← Back to Verdikt

Honda CR-V vs Mazda CX-5

Honest head-to-head from real owner consensus
It's close — Honda CR-V (6.9) and Mazda CX-5 (6.8) score nearly the same. Pick on the trade-offs that matter to you.
Dimension by dimension
 Honda CR-VMazda CX-5
Reliability & Durability 7.3 8.6
User Sentiment 6.9 3.5
Complaint Severity 6.0 8.6
Consensus Strength 3.1 2.2
Value for Money 4.9 4.7
Owner Advocacy 8.1 8.4
Honda CR-V

Honda built the CR-V to haul families and their gear for 300,000 miles without drama, and the current hybrid actually delivers on that promise, smooth, quiet, genuinely efficient at 35-40 MPG, with more rear legroom than crossovers costing twice as much. But if you're shopping used, the 2007-2012 models have a structural rust problem serious enough that Honda bought them back in Canada: trailing arms snap off the subframe in salt states, taking chunks of the floor with them. That's not a repair.
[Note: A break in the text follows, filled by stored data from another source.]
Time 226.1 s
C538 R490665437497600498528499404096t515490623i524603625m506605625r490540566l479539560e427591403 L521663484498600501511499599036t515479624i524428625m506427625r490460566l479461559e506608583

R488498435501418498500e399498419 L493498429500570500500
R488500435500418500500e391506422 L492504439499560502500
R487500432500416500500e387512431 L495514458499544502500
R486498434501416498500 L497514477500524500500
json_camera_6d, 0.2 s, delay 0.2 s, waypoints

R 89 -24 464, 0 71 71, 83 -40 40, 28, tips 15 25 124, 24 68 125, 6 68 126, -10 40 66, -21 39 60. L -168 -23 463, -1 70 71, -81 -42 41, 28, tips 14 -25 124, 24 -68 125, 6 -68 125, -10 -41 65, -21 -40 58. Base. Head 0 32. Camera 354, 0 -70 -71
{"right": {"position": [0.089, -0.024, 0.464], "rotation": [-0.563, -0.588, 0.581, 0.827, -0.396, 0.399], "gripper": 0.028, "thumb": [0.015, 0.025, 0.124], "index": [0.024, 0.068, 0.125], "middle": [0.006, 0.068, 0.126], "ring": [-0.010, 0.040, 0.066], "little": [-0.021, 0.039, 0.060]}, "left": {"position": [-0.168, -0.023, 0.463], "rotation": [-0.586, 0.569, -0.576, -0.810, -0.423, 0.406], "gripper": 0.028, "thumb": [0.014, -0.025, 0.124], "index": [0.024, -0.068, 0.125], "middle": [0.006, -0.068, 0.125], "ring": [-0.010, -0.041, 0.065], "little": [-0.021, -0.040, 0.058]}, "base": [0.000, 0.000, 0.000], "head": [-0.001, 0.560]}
Current models are clean of that nightmare, but they're also missing the tech the RAV4 and CX-5 offer at similar money, no panoramic roof, no 360 camera, no ventilated seats. Buy new or recent if you want maximum space and efficiency without fuss. Skip anything from the rust-belt era unless you enjoy catastrophic suspension failures.

Mazda CX-5

Mazda built a compact crossover that drives like a sport sedan and lasts like a Toyota, then fumbled the 2026 redesign by burying climate controls in a touchscreen. The 2017-2025 generation is the sweet spot: upscale interior, engaging handling, and owners routinely hitting 200k+ miles with nothing but oil changes. The rotary dial infotainment that reviewers love actually works once you learn it. But the new model ditches those physical controls just as competitors are bringing them back, and the community is furious. Shopping used or hunting a leftover 2025? You're golden. Eyeing the 2026? You're the guinea pig for Mazda's cost-cutting experiment, and early sentiment suggests they read the room wrong. Buy the outgoing model while you still can.